Grow Home Review

Grow Home is a prime example of a game with a great premise but very sloppy execution.

The narrative of the game is that you are robot who has landed on a foreign planet with the objective of analysing the life while also growing the planet’s large tree high enough so you can return to your mother ship.

Initially this seems like a great idea for a game, but in reality it turns out to be far more tedious than it is fun.

One of the game’s central mechanics is that your character controls very awkwardly in a similar manner to games like Octodad.

There is a short period where movement will feel foreign to you, but after a couple of quick tutorials you easily get the hang of being able to move in any way you want.

The major problems with the movement don’t begin until you reach the tree and start attempting to grow home.


Your first attempt at climbing the tree will in all likelihood go smoothly, but all hell starts breaking loose one you start grabbing onto limbs and weaving your way upwards to platforms.

Growing the tree requires you to guide newly developed branches into floating islands, which give the tree nutrients, and shoots it further towards the sky.

These branches are much smaller and less forgiving than when climbing the trunk of the tree and many times the game will not detect a grab and you will be randomly falling in a downward spiral, likely towards your death.

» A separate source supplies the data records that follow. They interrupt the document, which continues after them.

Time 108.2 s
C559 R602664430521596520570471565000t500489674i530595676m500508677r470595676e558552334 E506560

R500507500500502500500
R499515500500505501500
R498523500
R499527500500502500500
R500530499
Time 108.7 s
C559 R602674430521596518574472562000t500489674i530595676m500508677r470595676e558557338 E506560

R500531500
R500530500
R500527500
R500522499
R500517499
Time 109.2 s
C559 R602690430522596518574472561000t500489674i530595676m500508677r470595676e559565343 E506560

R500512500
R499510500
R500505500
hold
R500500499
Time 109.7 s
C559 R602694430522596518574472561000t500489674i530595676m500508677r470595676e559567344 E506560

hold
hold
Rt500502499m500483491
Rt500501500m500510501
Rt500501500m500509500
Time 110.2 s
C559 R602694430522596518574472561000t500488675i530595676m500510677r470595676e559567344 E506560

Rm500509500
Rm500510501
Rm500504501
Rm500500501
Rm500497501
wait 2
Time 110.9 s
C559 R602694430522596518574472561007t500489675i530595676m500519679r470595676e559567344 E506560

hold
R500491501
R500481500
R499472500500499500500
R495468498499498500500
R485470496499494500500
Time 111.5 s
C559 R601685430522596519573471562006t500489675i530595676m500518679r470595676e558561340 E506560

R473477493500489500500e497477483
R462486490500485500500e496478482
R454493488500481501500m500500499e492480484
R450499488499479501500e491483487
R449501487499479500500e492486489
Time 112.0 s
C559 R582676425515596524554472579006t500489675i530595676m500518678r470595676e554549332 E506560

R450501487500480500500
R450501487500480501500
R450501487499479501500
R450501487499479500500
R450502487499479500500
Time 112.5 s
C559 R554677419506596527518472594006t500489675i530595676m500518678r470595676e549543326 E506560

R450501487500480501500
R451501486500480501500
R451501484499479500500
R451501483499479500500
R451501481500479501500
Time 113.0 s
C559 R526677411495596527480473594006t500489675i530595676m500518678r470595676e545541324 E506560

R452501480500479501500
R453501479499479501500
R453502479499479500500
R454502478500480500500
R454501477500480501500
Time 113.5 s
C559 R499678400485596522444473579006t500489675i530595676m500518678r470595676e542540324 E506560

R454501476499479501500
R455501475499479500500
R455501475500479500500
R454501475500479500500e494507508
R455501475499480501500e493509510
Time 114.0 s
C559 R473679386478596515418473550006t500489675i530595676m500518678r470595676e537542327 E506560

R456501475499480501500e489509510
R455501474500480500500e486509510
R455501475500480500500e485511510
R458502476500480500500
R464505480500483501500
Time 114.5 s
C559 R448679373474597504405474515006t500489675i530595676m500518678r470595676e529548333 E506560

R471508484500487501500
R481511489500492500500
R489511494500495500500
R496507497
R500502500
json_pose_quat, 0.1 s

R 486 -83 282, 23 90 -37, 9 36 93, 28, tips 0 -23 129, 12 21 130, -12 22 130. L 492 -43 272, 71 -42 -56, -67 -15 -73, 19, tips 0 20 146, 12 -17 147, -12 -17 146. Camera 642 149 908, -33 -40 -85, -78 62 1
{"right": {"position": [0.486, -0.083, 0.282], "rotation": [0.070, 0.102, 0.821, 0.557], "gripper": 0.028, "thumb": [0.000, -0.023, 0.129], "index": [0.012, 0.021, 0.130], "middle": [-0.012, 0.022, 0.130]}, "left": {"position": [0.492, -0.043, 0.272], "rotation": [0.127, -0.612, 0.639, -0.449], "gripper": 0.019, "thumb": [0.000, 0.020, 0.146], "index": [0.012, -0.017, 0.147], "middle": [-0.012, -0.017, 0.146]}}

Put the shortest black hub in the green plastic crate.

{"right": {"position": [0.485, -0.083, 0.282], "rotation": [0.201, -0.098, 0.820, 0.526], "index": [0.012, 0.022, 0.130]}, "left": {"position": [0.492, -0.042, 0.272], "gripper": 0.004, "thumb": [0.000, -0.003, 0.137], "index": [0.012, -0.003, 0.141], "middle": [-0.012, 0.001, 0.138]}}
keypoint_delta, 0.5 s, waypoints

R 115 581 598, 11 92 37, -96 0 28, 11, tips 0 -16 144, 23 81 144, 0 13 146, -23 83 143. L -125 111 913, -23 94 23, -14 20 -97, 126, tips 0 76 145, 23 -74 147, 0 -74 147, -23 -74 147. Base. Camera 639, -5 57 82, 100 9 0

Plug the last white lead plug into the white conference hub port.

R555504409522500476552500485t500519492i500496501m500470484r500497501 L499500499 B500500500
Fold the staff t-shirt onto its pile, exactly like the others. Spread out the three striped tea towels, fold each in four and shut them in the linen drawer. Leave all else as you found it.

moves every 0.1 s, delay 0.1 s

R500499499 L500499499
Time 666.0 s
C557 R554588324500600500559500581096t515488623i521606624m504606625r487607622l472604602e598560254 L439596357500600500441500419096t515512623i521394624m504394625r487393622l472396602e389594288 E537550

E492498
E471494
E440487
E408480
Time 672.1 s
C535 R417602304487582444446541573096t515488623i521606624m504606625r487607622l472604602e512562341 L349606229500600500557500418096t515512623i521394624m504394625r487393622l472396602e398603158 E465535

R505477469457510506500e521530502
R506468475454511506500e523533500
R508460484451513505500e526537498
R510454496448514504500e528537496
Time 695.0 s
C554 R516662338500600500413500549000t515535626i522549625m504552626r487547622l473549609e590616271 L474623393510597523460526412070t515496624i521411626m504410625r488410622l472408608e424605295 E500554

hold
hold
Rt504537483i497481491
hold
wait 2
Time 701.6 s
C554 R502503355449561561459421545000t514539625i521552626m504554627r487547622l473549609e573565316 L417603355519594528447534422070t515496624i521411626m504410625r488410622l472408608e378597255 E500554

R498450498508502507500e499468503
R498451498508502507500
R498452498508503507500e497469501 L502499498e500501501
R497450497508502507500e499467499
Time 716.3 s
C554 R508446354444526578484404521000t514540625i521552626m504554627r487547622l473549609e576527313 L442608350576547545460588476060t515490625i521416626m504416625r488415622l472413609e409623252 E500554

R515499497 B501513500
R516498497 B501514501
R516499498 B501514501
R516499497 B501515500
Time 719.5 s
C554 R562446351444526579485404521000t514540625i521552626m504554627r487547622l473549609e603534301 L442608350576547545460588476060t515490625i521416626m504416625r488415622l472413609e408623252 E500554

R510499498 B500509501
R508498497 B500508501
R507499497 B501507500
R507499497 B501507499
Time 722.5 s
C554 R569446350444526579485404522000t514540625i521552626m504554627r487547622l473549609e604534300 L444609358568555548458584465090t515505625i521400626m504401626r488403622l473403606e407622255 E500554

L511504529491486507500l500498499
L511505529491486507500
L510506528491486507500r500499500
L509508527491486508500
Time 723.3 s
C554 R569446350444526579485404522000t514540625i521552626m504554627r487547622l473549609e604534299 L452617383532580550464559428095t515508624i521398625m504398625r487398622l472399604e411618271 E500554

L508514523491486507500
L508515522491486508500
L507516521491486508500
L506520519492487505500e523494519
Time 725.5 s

The obvious solution to this would be to build a tree that is ever so slightly pushing upwards, however this is impossible after about ten minutes as the distance and height of the platforms you must reach become unrealistic to reach unless you’re rising at a decent pace.

It’s also not uncommon to incur random deaths such as having your head caught between rocks while exploring a cave, forcing you to spend another couple of minutes climbing back to where you were for something you had no control over.

Speaking of climbing back to where you were for minutes on end; be prepared to spend most of the game doing exactly that.

Whether through the game’s fault or human error you will fall off a lot and have to climb back to where you were which gets incredibly tedious around the latter stages of the game.

It can be particularly frustrating to even attempt to climb back onto the tree after re-spawning, as unless you’ve grown the tree in a specific way the limbs may make your jump back a nightmare.


Grow Home’s gameplay never really deviates from the simple grow and climb, outside of the occasional run in with an animal and the difficulty of each growth level doesn’t change all that much.

The game makes an attempt at skill progression by giving you a new skill each time you collect ten power-ups, such as increased jetpack time.

However, it’s quite annoying when one of these “skills” is actually just a basic camera control function that really should be something that you start the game off with.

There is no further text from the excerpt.